How does Site Auditor discover duplicate content?
Site Auditor scans each page of your website for what could be considered "readable" content, attempting to exclude headers, footers and navigation. The readable content is then compared against the other pages in order to make a determination about which pages could be duplicates. The more that these pages overlap, the greater chance that they'll be flagged as duplicates.
Can I see which pages are duplicates of each other?
Yes! To discover which pages are duplicates of each other, follow these steps:
- Navigate to SEO > Site Auditor.
- Click the Duplicate Content error in the summary, or find duplicate content in the Content section.
- Next to the entry marked as duplicate, click the red Yes link.
These pages aren't duplicates, why is Site Auditor saying otherwise?
There are a few common reasons for false reporting of duplicate content in Site Auditor:
- If your pages don't have a lot of unique content — which is to say, a low word count — then Site Auditor may have trouble determining differences between two pages.
- Many content management systems present the same content in a variety of different ways, through author pages, archive pages, search pages and more. It's good practice to use your robots.txt file to prevent archive pages from being crawled.
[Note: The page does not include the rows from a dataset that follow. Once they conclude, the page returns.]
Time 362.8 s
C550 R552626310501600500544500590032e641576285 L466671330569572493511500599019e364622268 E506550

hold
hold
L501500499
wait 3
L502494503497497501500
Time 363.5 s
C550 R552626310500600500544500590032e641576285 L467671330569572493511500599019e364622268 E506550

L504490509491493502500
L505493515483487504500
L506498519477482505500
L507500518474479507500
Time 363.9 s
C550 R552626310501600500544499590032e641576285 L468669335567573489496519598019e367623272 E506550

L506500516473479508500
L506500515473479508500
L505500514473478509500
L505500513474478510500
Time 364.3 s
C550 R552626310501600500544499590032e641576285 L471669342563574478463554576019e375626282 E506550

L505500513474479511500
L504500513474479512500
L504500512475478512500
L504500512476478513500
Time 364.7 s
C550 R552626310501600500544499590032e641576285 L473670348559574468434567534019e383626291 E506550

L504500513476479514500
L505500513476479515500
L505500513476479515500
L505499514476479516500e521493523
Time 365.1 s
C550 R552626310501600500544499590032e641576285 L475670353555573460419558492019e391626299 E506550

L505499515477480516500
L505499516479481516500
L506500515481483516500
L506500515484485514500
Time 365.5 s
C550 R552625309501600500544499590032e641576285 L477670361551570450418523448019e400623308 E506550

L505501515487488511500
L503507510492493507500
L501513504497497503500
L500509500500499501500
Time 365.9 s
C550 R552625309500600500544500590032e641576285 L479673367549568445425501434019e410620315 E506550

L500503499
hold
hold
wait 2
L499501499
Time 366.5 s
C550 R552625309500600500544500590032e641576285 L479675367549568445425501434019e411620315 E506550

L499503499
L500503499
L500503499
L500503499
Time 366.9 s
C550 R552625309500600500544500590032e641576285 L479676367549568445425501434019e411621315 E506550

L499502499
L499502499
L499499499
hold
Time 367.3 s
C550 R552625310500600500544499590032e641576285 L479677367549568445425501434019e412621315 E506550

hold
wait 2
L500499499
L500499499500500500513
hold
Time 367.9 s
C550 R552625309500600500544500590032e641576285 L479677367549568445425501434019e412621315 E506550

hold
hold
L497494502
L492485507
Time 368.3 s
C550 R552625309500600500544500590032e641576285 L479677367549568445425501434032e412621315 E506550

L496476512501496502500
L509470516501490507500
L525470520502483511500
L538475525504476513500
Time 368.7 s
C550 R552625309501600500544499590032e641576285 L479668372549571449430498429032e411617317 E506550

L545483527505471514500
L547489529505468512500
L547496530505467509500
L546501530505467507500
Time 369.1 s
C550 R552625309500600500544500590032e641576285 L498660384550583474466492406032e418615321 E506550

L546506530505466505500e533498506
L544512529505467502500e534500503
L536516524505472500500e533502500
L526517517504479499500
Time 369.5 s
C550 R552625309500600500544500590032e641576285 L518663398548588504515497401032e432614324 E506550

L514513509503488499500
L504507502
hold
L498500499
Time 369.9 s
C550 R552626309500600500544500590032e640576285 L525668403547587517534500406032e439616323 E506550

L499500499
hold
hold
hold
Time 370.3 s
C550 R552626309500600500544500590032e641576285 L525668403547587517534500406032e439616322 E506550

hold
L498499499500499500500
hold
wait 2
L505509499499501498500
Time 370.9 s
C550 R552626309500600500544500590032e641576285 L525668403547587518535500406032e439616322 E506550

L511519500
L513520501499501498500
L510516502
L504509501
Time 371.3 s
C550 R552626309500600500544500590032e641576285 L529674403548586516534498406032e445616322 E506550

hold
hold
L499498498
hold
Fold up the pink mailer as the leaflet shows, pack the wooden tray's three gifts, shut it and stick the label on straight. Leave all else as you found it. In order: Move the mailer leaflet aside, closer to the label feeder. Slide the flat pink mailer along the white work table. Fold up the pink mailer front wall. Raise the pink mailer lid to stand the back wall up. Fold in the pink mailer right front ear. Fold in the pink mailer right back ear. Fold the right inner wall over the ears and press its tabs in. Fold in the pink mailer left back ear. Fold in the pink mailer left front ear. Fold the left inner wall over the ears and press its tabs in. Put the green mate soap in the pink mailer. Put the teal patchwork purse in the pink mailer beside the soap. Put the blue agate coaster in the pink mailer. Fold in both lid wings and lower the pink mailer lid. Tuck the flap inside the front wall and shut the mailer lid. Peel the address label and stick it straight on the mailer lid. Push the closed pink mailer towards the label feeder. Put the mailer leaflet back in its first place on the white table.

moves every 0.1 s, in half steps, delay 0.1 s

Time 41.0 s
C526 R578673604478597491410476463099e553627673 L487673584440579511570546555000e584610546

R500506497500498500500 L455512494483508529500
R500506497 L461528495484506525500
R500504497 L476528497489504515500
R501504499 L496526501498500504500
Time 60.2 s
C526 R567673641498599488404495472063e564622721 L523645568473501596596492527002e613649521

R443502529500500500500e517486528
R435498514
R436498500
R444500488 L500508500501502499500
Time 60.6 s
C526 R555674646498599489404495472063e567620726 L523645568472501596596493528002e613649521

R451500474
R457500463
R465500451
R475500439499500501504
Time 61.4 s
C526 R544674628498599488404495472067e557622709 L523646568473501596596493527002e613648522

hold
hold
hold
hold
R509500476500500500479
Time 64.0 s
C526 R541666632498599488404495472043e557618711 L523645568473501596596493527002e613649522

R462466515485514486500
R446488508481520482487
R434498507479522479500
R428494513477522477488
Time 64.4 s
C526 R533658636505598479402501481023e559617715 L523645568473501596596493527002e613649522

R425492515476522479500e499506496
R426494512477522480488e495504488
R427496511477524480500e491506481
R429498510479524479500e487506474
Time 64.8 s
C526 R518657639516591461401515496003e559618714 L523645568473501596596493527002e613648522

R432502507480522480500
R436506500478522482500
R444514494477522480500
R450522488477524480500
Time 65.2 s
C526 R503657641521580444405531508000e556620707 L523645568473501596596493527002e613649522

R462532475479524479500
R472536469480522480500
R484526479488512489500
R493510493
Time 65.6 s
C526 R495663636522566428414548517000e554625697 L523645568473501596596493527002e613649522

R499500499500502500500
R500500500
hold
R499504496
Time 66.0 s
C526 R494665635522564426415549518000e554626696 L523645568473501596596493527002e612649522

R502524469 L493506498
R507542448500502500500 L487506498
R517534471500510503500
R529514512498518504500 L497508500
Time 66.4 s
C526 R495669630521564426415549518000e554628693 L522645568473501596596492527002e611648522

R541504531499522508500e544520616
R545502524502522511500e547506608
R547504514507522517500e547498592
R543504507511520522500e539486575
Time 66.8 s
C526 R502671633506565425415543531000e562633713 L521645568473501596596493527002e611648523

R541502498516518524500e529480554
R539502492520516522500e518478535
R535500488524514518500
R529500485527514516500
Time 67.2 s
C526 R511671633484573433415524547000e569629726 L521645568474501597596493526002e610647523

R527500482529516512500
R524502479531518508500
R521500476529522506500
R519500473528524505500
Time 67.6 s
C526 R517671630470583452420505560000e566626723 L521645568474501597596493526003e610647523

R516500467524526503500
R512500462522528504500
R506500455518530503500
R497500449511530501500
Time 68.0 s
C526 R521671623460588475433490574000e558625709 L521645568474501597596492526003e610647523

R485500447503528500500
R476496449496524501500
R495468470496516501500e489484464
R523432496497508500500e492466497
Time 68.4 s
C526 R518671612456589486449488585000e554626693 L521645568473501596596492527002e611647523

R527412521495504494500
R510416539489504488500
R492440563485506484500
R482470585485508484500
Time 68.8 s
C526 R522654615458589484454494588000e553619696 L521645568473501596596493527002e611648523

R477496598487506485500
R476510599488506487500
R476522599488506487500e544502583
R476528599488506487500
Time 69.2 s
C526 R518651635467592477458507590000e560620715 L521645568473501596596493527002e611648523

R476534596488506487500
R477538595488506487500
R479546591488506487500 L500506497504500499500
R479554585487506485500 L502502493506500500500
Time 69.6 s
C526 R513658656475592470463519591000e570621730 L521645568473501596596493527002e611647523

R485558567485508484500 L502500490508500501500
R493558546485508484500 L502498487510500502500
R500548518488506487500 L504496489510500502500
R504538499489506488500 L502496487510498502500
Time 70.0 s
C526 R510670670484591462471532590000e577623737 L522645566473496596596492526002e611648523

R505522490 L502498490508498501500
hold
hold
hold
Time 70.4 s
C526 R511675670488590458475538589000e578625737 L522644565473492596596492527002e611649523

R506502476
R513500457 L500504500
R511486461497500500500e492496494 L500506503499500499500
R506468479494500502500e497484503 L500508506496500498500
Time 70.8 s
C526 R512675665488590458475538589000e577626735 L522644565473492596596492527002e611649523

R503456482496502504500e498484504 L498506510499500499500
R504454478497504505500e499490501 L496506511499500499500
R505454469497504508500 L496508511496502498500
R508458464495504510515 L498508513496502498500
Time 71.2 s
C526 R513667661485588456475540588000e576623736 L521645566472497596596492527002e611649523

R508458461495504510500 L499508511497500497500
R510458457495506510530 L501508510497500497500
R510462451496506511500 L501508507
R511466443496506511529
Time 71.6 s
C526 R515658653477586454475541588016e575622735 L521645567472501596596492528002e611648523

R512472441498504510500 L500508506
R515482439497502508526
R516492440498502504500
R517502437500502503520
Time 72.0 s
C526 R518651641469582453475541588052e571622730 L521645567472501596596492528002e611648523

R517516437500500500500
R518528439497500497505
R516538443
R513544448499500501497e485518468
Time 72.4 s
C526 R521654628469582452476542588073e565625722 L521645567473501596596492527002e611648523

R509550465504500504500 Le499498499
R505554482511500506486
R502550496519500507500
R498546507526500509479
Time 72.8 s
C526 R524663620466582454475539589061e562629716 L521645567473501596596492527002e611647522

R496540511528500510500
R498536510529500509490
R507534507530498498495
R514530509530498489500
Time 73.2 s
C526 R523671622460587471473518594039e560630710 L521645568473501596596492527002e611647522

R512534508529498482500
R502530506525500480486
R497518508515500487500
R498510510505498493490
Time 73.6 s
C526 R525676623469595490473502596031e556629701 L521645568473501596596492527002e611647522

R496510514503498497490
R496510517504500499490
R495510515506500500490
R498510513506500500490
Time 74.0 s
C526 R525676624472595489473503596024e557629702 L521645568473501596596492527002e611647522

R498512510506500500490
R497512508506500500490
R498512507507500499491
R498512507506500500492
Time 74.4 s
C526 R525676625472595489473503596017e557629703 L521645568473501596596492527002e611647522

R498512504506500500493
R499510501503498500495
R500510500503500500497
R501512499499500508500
- You purposefully have different ways of accessing the same content on your website, but you aren't using the Canonical tag to inform crawlers to ignore these pages. Site Auditor supports the rel="canonical" tag and will take it into consideration when making determinations about duplicate content.
How does rel="canonical" work?
As of March 2015, Raven supports canonical tags when crawling websites. You'll see a Canonical column in Site Auditor that displays the canonical URL associated with a page and the page will not be included in the duplicate content issue total.